И 23 июня 1953 года на заседании Президиума Правления Союза писателей СССР Михаил Зощенко как новичок принят в Союз писателей. У меня возникла неожиданная историческая параллель – это как Пушкину за несколько лет до конца жизни вдруг присвоили придворный чин камер-юнкера – «дали шанс» попробовать сделать карьеру с самого начала.
Зощенко, снова «принятый в профессионалы», начал работать над книгой «Что больше всего меня поразило». Она задумывалась в жанре «Голубой книги» – как сборник парадоксальных и поучительных новелл, но замысел не осуществился. Сначала «Новый мир», который прежде печатал Зощенко, отказал в публикации. А потом уже и сам Зощенко все «сорвал».
Наступил 1954 год. Который, казалось, ничего «не предвещал». Сталин умер. Ужасы позади.
Но именно в этом году Зощенко настигла новая катастрофа. В разное время были разные версии этой истории. Я приведу здесь версию свидетеля тех событий, советского литературоведа Дмитрия Молдавского (Молдавский Д.М. Михаил Зощенко. Очерк творчества. Л., 1977):
«В Ленинград прибыла группа английских “студентов”. Беру слово “студенты” в кавычки потому, что за последующие четыре десятилетия никто из этой довольно большой группы никак не проявил себя ни в русистике, ни просто как человек, которому удалось поговорить с Зощенко и Ахматовой… И все вопросы их были загодя очень уже продуманы, сформулированы, ловко нацелены.

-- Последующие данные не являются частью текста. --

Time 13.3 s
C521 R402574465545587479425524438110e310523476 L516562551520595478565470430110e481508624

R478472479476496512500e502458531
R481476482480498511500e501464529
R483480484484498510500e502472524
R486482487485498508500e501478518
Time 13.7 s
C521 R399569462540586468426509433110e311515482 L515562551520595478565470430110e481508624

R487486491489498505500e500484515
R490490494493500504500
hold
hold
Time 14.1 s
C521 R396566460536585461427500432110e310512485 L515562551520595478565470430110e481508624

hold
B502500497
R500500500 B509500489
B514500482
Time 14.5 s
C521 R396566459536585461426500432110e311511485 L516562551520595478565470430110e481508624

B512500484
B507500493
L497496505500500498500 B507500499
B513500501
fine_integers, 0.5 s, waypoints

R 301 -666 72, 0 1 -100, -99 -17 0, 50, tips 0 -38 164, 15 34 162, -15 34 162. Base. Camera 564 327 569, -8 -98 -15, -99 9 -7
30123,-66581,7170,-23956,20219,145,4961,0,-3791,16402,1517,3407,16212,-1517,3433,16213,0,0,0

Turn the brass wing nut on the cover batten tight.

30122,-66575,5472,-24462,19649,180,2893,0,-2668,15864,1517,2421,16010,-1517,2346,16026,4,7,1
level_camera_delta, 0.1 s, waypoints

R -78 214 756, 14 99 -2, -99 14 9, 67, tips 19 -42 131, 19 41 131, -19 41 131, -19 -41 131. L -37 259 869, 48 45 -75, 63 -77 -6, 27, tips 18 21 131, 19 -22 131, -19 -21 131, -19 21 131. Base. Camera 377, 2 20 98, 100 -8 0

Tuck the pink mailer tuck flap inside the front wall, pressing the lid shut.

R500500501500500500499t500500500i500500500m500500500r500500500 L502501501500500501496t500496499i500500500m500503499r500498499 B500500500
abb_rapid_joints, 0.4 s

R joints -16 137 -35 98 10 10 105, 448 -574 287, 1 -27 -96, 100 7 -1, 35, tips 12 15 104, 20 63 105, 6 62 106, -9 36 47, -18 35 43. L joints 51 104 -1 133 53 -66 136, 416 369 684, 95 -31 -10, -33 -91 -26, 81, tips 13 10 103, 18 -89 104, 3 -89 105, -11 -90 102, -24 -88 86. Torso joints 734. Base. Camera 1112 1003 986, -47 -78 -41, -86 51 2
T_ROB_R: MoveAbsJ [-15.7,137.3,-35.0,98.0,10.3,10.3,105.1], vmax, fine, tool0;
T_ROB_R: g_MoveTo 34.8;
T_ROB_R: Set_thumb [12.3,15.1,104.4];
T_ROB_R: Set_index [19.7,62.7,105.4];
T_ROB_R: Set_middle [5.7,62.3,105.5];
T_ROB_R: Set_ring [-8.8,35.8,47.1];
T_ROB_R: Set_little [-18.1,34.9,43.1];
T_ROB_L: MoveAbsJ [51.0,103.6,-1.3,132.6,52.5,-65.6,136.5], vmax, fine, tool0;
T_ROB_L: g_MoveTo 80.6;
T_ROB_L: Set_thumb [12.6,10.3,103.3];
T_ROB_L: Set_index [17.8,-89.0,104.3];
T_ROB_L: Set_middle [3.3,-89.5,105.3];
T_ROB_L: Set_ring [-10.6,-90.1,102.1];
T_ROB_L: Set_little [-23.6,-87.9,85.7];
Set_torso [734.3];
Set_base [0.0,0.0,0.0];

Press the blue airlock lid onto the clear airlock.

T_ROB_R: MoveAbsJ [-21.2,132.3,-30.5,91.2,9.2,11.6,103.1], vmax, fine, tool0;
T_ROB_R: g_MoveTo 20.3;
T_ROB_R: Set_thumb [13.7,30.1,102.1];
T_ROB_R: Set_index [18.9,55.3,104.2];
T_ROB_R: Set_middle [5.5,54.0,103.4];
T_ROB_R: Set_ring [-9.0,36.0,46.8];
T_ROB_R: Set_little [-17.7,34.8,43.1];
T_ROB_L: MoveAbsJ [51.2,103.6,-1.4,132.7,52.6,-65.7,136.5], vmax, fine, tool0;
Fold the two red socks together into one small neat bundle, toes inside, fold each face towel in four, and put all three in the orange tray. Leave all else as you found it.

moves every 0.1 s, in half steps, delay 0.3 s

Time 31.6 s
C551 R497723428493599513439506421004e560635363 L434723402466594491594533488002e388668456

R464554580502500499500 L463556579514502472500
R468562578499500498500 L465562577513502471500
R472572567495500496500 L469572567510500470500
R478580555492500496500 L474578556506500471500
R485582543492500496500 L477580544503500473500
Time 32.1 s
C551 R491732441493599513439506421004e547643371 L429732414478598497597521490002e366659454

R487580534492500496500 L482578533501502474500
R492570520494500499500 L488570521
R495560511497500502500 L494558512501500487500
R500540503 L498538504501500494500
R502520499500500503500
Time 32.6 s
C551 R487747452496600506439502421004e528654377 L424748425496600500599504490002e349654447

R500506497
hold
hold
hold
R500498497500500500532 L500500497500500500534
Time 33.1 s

– А почему у вас запрещен Достоевский?
…Когда им принесли недавно изданные книги Достоевского, классик мгновенно перестал их интересовать. Да это и не было для них главным. А главным был явно продуманный, очень ловкий, “следовательский” вопрос:
– Господин Зощенко! В постановлении сказано, что вы специализировались на безыдейности, аполитичности, рассчитанных на то, чтобы отравить сознание молодежи; что вы – автор антисоветского пасквиля и изображаете жизнь с жульнических позиций. Неужели вы согласны с этим?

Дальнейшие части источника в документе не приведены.